Failure Modes and Observability

Agent-EvalKit exposes three failure categories that output-only testing misses:

Tool misuse: Agent called the wrong tool, or the right tool with wrong parameters. This shows up in phase 4 (observation) as unexpected tool calls or malformed inputs.

Data fabrication: Agent ignored tool outputs and generated plausible-sounding responses from nothing. This requires comparing the final response against captured tool outputs in phase 5 (verification).

Process skipping: Agent reached the correct conclusion but skipped verification steps. This is the hardest failure to catch because the output looks fine. You need process compliance checks to surface it.

The toolkit generates reports that map failures back to source code locations. If verification detects data fabrication, the report shows which tool call returned empty results and which part of the agent code should have handled that case.
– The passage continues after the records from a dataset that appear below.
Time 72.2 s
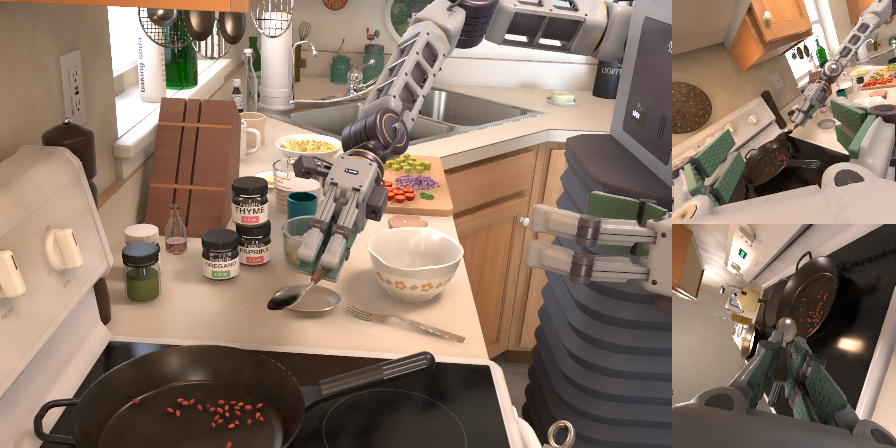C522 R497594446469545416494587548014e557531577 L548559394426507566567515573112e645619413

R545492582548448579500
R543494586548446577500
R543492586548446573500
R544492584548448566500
Deployment Shape and Cost Model

Agent-EvalKit runs in your development environment, not as a hosted service. You install it via pip, point it at your agent source, and run evaluations locally or in CI/CD pipelines.

The cost model has three components:

  1. LLM calls for test generation: Agent-EvalKit uses an LLM to parse your source code and generate test cases. This is a one-time cost per agent version.
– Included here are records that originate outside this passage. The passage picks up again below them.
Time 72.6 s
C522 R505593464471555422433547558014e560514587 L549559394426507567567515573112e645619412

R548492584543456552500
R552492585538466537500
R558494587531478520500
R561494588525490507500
  2. Agent execution costs: Running your agent against test cases incurs the same costs as production usage (model inference, tool API calls, etc.).

  3. LLM judge calls for semantic verification: If you use semantic equivalence checks, each verification requires an LLM call. This adds 10-30% to total evaluation cost depending on test suite size.

For a typical agent with 50 test cases, expect $5-20 per full evaluation run, depending on model choice and tool complexity.

Trade-Offs and Alternatives

ApproachStrengthsWeaknessesBest For
Agent-EvalKitPhase isolation, process compliance checks, source code integrationRequires white-box agent access, LLM judge costsTeams building custom agents with complex tool chains
LangSmithHosted service, built-in tracing, multi-agent supportBlack-box only, limited process verificationTeams using LangChain/LangGraph exclusively
Manual testingZero infrastructure cost, full controlNot reproducible, does not scale, misses edge casesPrototypes and demos
Unit tests onlyFast, deterministic, cheapCannot verify multi-step behavior or tool interactionsStateless functions and single-tool agents

Agent-EvalKit sits between unit tests (too narrow) and manual testing (too slow). It gives you reproducible, process-aware evaluation without requiring a hosted service or framework lock-in.

Technical Verdict

Use Agent-EvalKit when:

  • Your agent makes multi-step decisions across multiple tools
  • You need to verify process compliance, not just output correctness
  • You have white-box access to agent state and tool calls
  • You run evaluations in CI/CD and need reproducible results

Avoid it when:

  • Your agent is a single LLM call with no tools (use unit tests)
  • You cannot instrument your agent to expose internal state
  • You need black-box testing of third-party agents
  • Your team lacks the bandwidth to maintain eval infrastructure

The six-phase architecture is the real contribution here. Phase isolation makes debugging tractable and results reproducible. Process compliance checks catch the failures that output-only testing misses. If you are deploying agents that make consequential decisions, you need something like this. Agent-EvalKit gives you a working implementation instead of forcing you to build it from scratch.